When you first added homeschooling (and IT department) to your list of parenting duties last spring, it was pure chaos. But now that you’ve had nearly a year to get used to this whole Google classroom thing, you’ve pretty much got it all figured out… or so you think. We chatted with an elementary school teacher at a Manhattan public school to find out the stuff that she really (really) wants parents to stop doing while virtual learning.
Giving students the answers
This was by far the biggest pressure point for our teacher and her colleagues. Parents whispering answers into their child’s ear or gesturing off screen isn’t just disruptive, it’s also counterproductive to learning (but you knew that one already, right?). And if that’s not enough to make you reconsider your actions, heed these words: “Trust me—we can always tell when a parent gives their kid the answer…”
Talking in the background
Whether you’re going over your to-do list for the day (“one of my student’s parents always does this!”), asking your kid what they want for lunch or reprimanding a sibling, any background chatter while a lesson is in session is disruptive... for all the students. The fix? Get any chatter out of your system before your kid logs on (or wait until break).
Or doing anything at all in the background
“Please stop banging pots and pans like you’re in the musical STOMP while your kid’s class is in session!” our teacher implores. While it’s understood that many students are sharing devices and spaces right now, parents can help make the learning environment as productive as possible by minimizing distractions. “Dancing, drinking, turning on the TV...I have seen parents do it all,” she adds. “I have even seen parents clipping their toenails in the background!” Yikes.

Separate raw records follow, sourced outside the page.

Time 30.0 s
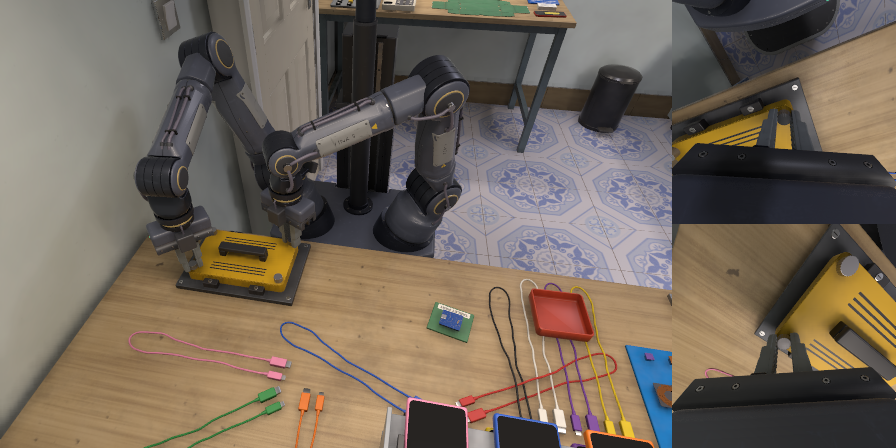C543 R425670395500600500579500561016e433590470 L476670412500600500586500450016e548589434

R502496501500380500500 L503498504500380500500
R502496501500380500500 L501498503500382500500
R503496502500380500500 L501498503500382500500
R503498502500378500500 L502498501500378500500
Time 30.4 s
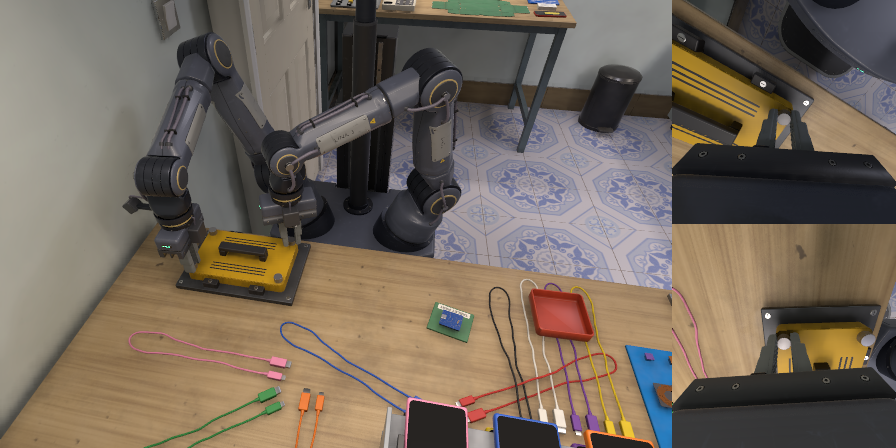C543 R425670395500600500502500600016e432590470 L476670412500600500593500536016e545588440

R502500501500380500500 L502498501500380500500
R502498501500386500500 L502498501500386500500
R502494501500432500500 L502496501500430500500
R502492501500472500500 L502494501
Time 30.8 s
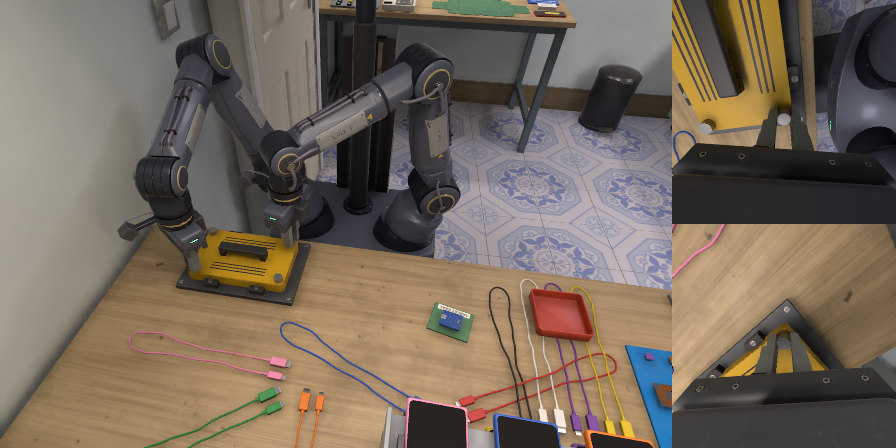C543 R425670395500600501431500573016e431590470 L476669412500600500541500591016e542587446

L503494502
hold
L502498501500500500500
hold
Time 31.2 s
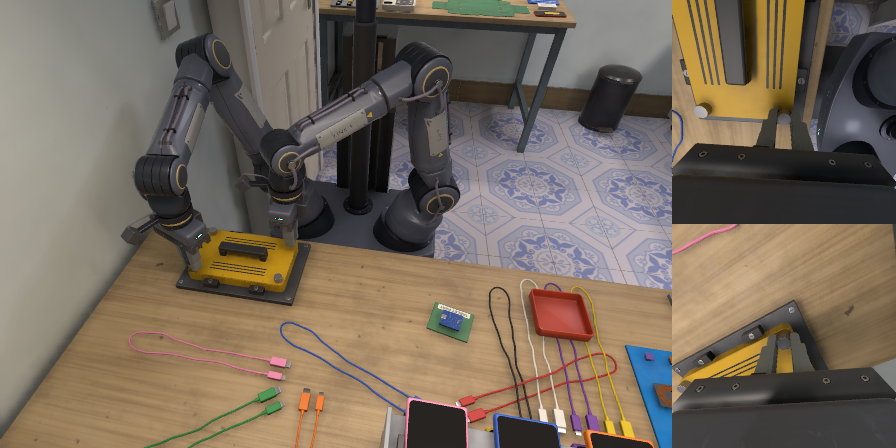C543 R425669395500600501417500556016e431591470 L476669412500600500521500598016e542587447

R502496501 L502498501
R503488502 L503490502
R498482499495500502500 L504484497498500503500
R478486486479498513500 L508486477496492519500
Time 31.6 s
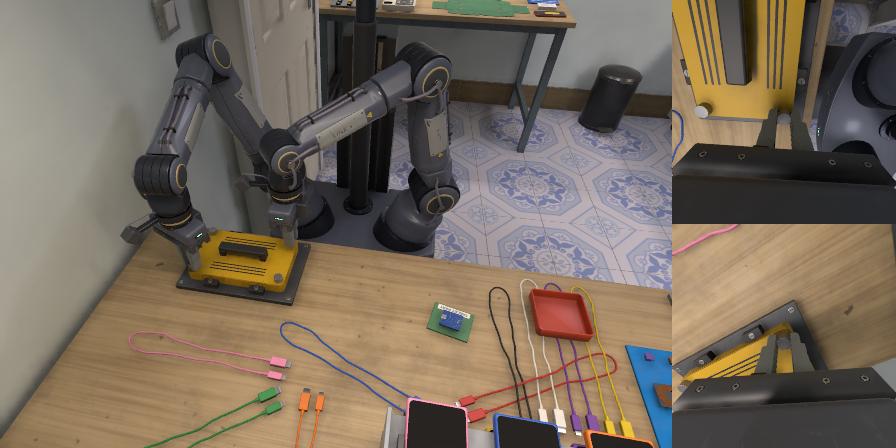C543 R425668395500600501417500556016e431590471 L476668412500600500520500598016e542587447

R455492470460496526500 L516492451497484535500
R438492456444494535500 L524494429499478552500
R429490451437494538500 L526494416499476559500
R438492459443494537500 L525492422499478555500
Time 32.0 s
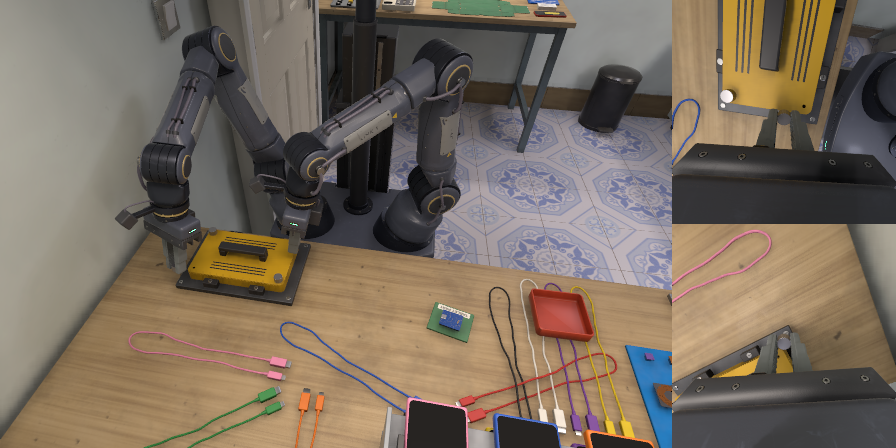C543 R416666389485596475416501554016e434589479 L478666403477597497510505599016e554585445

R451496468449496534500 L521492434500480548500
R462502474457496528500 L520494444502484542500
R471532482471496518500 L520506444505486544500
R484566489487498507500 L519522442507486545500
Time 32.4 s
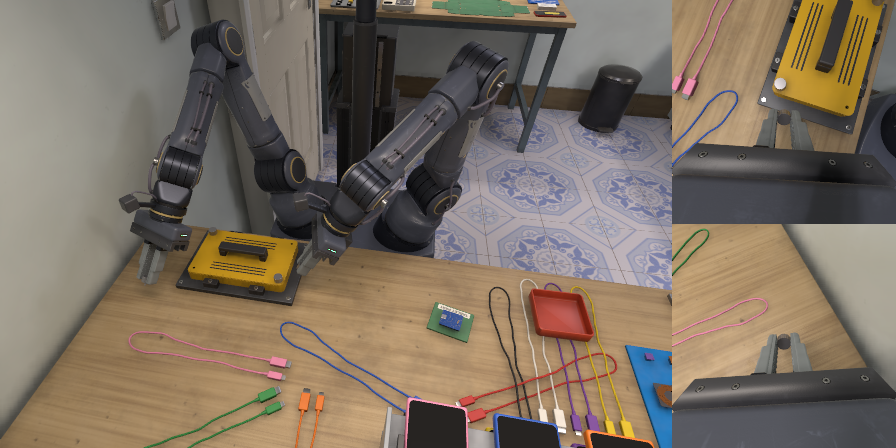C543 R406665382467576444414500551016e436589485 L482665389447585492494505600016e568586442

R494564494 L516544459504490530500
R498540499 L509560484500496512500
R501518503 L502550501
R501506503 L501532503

Asking questions during class time
Whether you have a question about homework, schedules or your own kid, please don’t ask it during class time. “I have office hours for this, which I gave you back in September,” our teacher tells us. “If you have any concerns about the assignment or about your child, please email me and I will be more than happy to answer your questions or set up a time for us to talk,” she adds. (And it goes without saying that arguing with the teacher over a grade while class is in session and other students are present is never appreciated.)
Quoting the teacher
For many students, having a parent in the room to supervise virtual learning can be helpful (your kid would rather play video games than do algebra, after all). But remember that you’re there to keep track of what the student is doing… not the teacher. “Please don’t passive aggressively quote me while airing grievances in parent teacher conferences a week later,” she says. Remember that if your kid was doing in-person learning, you wouldn’t have a front row seat to every lesson… so unless you hear something truly concerning, trust that the teacher knows what they’re doing and focus on your child’s learning instead.
Not wearing clothing
This one goes without saying, but everyone should be dressed while class is in session. But even if your spouse does happen to walk by the screen without his shirt on, just play it cool. “Drawing attention to it by apologizing just makes it worse!” she says. (Cue your screen—shirtless partner and all—going fullscreen for everyone.)